Levantei-me. Os birmaneses já passavam correndo pelo barro. Era evidente que o elefante jamais voltaria a se erguer, mas não estava morto. Respirava de forma cadenciada, com longos arquejos estrondosos, o volumoso flanco a se expandir e retrair dolorosamente. A boca estava escancarada — pude enxergar em seu interior cavernas de uma garganta rosa-claro. Esperei um longo tempo que ele morresse, mas a respiração não enfraquecia. Por fim disparei os dois projéteis restantes no ponto em que pensei que o coração deveria estar. O sangue grosso jorrou dele como veludo vermelho, e ainda assim ele não morreu. O corpo nem sequer se contraiu quando os projéteis o atingiram, a respiração torturada prosseguiu sem uma pausa. Estava morrendo, muito devagar e numa grande agonia, porém em algum mundo distante de mim em que nem mesmo um projétil poderia mais lhe fazer mal. Senti que tinha de pôr um fim àquele barulho medonho. A mim parecia horrendo ver um animal enorme deitado lá, sem forças para se mexer e no entanto sem forças para morrer, sem que eu fosse capaz de matá-lo. Mandei buscar meu fuzil pequeno e despejei projétil atrás de projétil em seu coração e em sua garganta. Pareceram não ter efeito. Os arquejos torturados continuaram com a mesma regularidade de um ponteiro de relógio.
No fim não consegui suportar mais e fui embora. Soube depois que levou meia hora para ele morrer. Os birmaneses chegaram com dah e cestas antes mesmo de eu ir, e me contaram que, à tarde, tinham pelado o corpo quase até os ossos.

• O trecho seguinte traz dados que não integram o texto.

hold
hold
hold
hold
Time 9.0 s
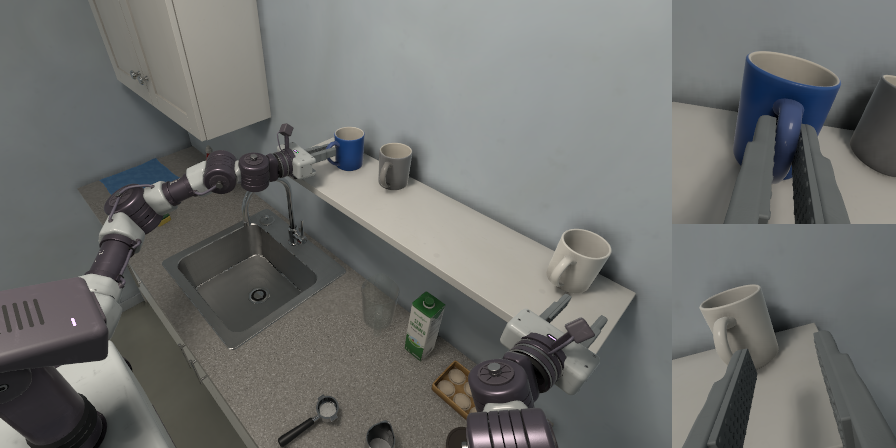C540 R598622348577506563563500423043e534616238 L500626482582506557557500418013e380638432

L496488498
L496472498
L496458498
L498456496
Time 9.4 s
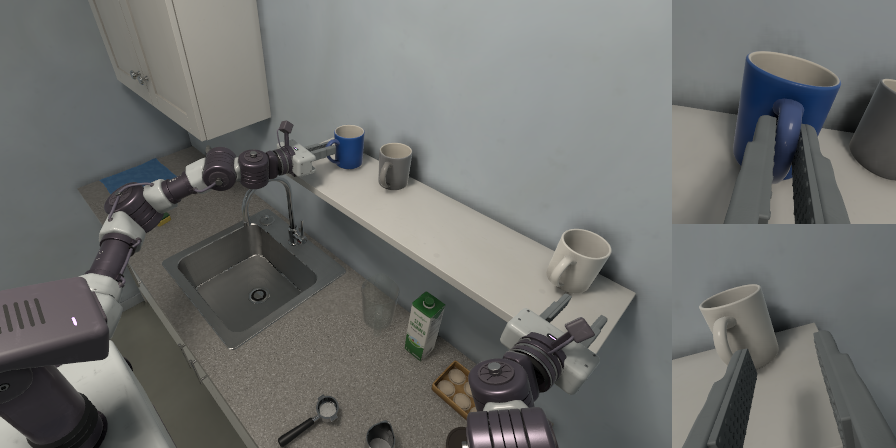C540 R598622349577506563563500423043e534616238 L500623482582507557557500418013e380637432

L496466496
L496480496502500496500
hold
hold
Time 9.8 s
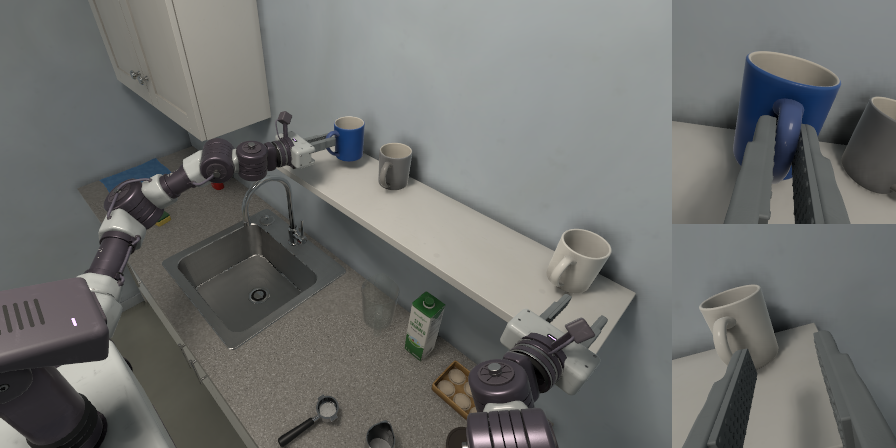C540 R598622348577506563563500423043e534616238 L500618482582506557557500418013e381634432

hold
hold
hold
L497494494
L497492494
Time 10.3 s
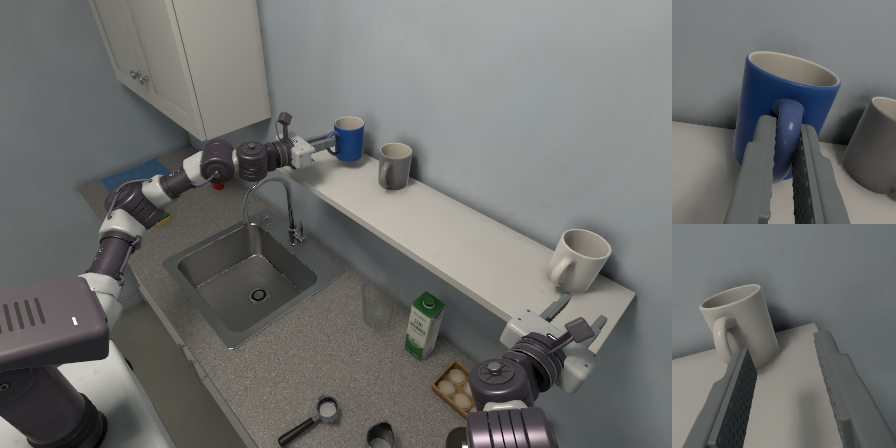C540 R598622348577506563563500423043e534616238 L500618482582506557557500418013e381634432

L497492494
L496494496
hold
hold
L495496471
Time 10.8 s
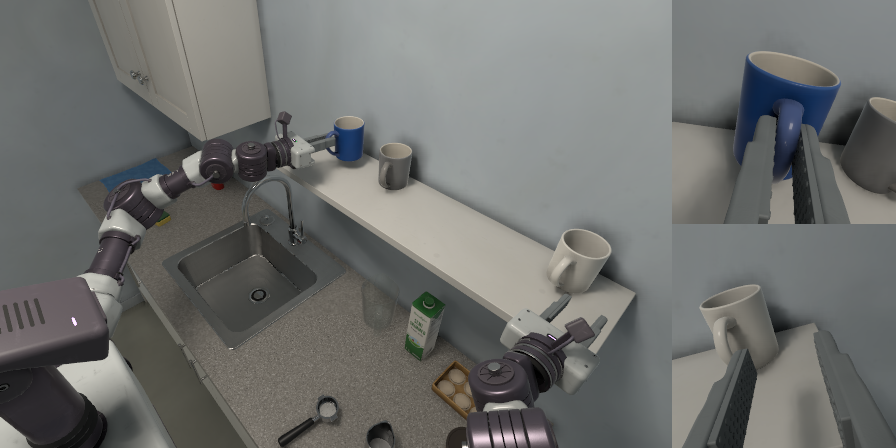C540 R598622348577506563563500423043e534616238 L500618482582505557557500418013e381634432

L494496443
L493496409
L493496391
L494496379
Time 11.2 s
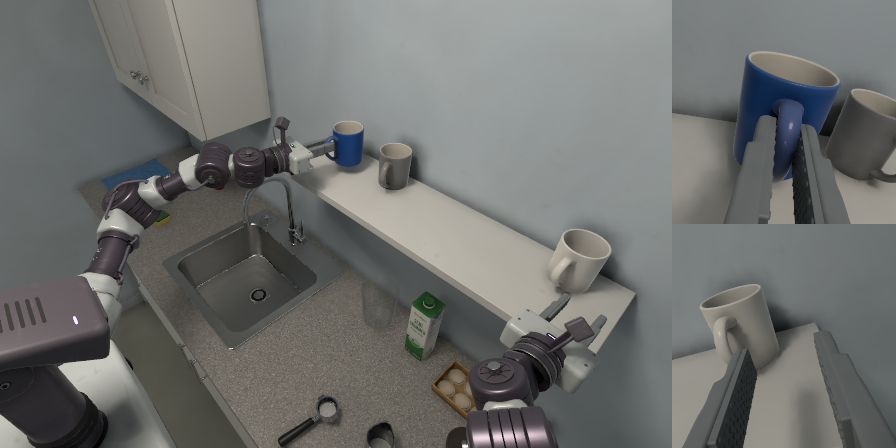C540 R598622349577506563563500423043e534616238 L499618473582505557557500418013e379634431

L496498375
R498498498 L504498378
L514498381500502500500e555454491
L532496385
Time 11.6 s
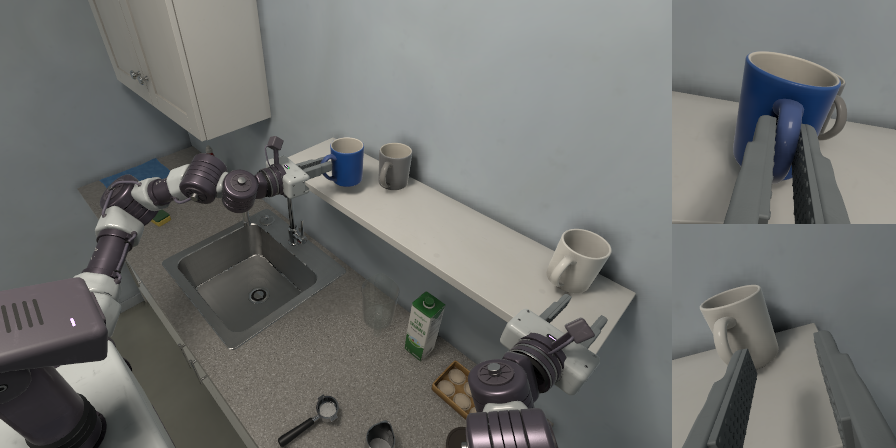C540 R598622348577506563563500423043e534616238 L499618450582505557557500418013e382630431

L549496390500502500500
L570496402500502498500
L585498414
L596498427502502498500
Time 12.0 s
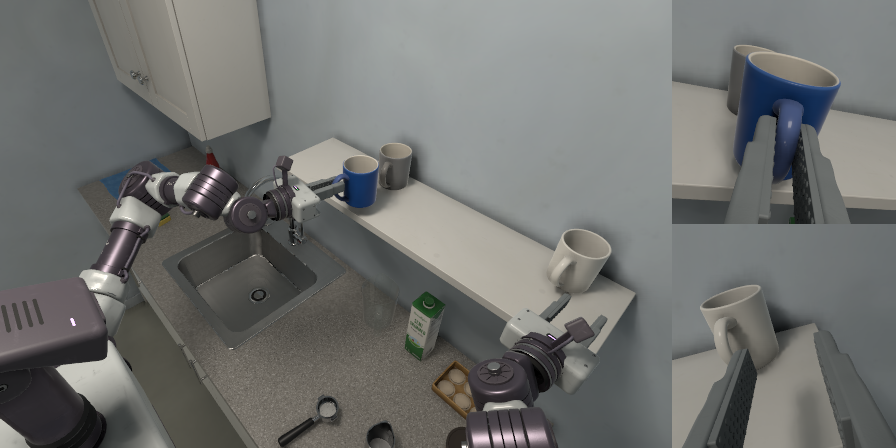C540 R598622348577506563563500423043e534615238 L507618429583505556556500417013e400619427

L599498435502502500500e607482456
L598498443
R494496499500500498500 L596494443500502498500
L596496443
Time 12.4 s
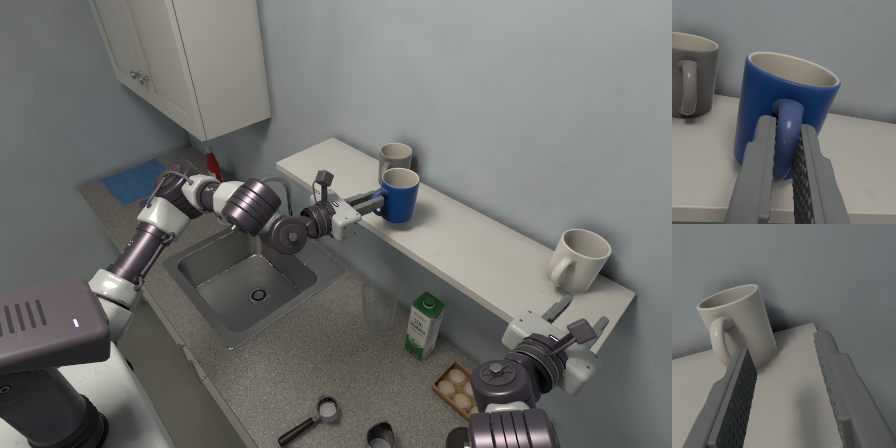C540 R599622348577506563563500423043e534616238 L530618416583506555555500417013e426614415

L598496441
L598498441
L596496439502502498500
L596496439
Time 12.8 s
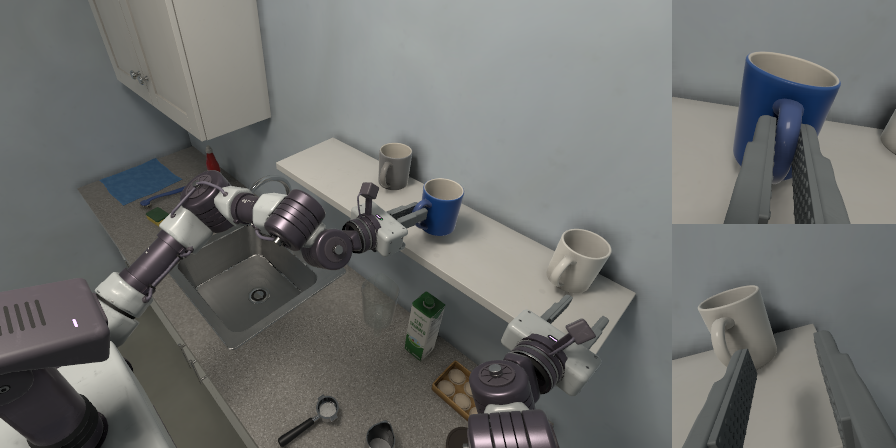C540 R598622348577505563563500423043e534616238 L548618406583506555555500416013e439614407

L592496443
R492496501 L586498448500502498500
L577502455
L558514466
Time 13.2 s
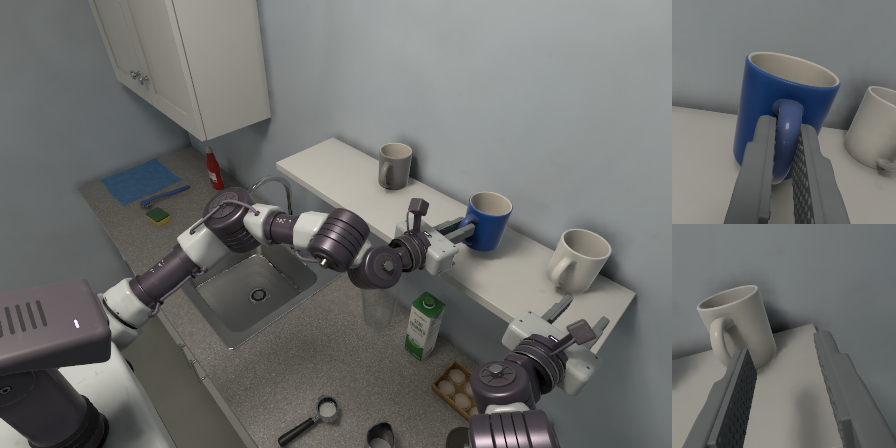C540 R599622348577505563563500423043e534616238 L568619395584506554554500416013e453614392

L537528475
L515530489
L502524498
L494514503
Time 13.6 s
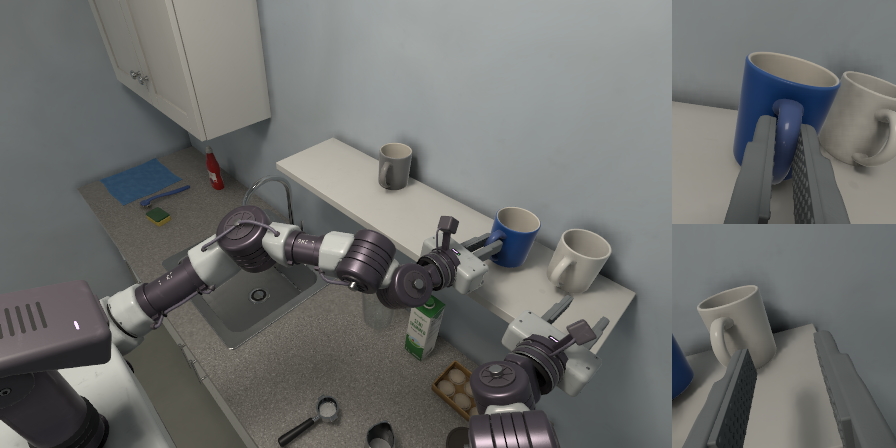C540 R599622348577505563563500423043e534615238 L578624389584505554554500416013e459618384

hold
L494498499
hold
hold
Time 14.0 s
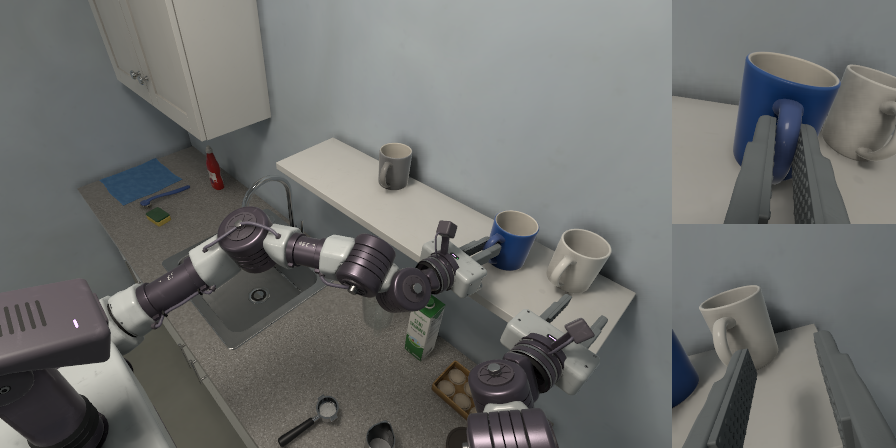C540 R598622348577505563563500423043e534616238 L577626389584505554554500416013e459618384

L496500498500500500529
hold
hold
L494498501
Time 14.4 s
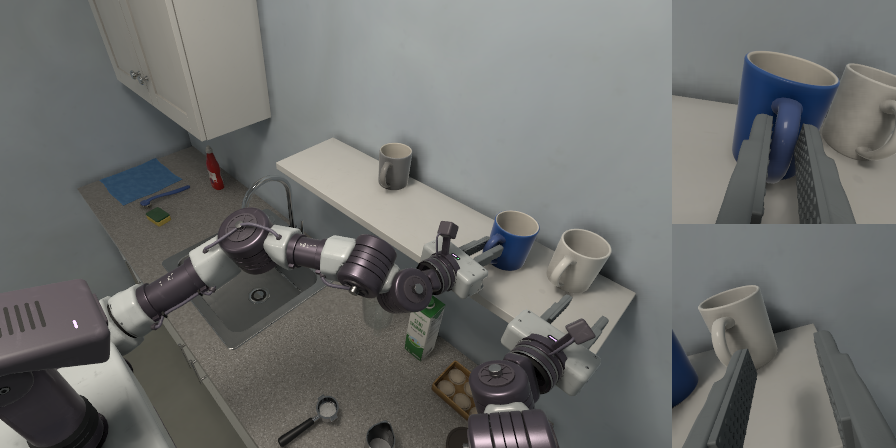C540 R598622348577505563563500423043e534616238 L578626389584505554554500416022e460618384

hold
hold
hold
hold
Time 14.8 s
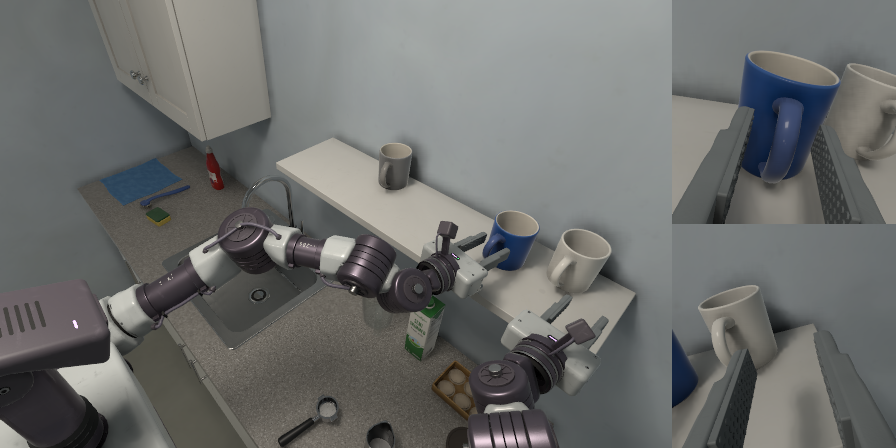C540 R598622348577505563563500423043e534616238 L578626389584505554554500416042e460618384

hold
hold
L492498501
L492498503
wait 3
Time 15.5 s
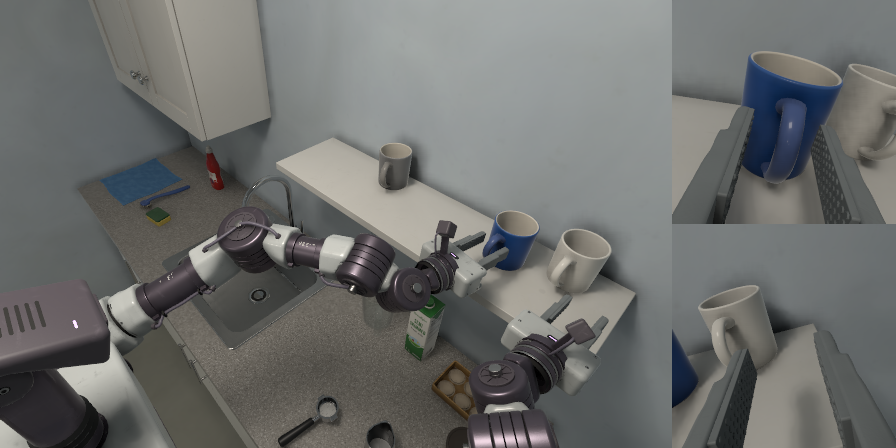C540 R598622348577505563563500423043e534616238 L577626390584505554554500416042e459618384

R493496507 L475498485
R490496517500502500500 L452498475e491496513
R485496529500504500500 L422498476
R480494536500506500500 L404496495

Depois, claro, houve discussões intermináveis sobre o abate do elefante. O dono ficou furioso, mas era apenas um indiano e nada podia fazer. Além do mais, legalmente eu fizera a coisa certa, pois um elefante furioso deve ser morto, como um cão raivoso, se o dono não o controlar. Entre os europeus, a opinião se dividiu. Os mais velhos disseram que eu estava certo, os mais jovens, que era uma lástima terrível abater um elefante por ele ter matado um cule, porque um elefante vale bem mais do que um maldito cule de Coringhee. E mais tarde fiquei contente de que o cule estivesse morto; fornecia-me a razão legal e pretexto suficiente para que eu tivesse abatido o elefante. Muitas vezes me perguntei se alguém percebeu que fiz o que fiz unicamente para evitar parecer um bobo.